The implementation and coordination of the Final Solution was set on January 20, 1942, at a meeting of senior SS officers and German government officials from different ministries and agencies in the Berlin suburb of Wannsee. This meeting was initially intended for December 1941 but was cancelled after Hitler’s declaration of war on the United States.

Key Figures: 

Hermann Göring: a fighter pilot in World War I, Göring joined the Nazis in the 1920s after hearing Hitler speak. By 1933, he was at the center of the NSDAP and assumed a range of offices and responsibilities. He is best known for his roles as Commander of the Luftwaffe (air force) and Director of the Four Year Plan to rebuild Germany’s economy so that it could wage war. As the Third Reich progressed, Göring became obsessed with honors, titles and uniforms, as well as becoming progressively more dependent on drugs. He was a particular focus of wartime humor in Germany, after boasting that the Allies would never be able to bomb Berlin.
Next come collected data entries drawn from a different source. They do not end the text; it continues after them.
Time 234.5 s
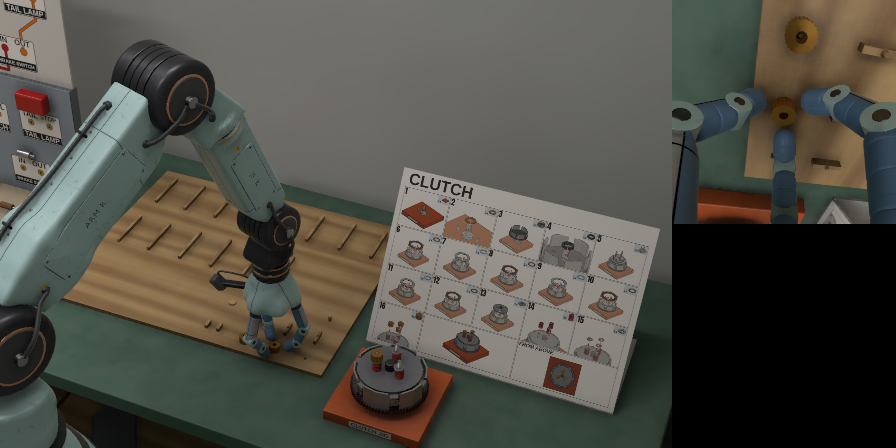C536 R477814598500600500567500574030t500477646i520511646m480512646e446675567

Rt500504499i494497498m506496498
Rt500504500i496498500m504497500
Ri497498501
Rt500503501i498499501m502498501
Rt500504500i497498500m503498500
The senior defendant at the first Nuremberg Trial, Göring had regained much of his earlier abilities due to the enforced weaning off drugs during his imprisonment. He made chief US lawyer Robert H. Jackson seem ineffectual when questioning him, and had to be brought under control by British counsel Sir David Maxwell-Fyfe. The tribunal sentenced him to death but he committed suicide by poison hours before the sentence was carried out.

Reinhard Heydrich: born in 1904, Heydrich joined the SS in 1931, quickly becoming head of the SD (Sicherheitsdienst), responsible for internal party security. Through the 1930s, Heydrich gained more and more responsibility for police matters, becoming chief of the Gestapo (Geheime Staatspolizei: secret police) in 1934. In 1936 he added responsibility for the Security Police to his portfolio and in 1939 became head of the Reich Security Main Office, responsible for all police functions in Nazi Germany. In the summer of 1941, Heydrich was given responsibility for the “Final Solution of the Jewish Question” and convened the Wannsee Conference in January 1942. Appointed to run the Reich Protectorate of Bohemia and Moravia in September 1941, he brutally suppressed Czech resistance while supervising the deportation of Jews from the Czech lands. His pacification policy and disregard for personal security led to his assassination by British-sponsored Czech agents attacked him in central Prague in May 1942: he died of infected wounds from the attack on 4 June, 1942.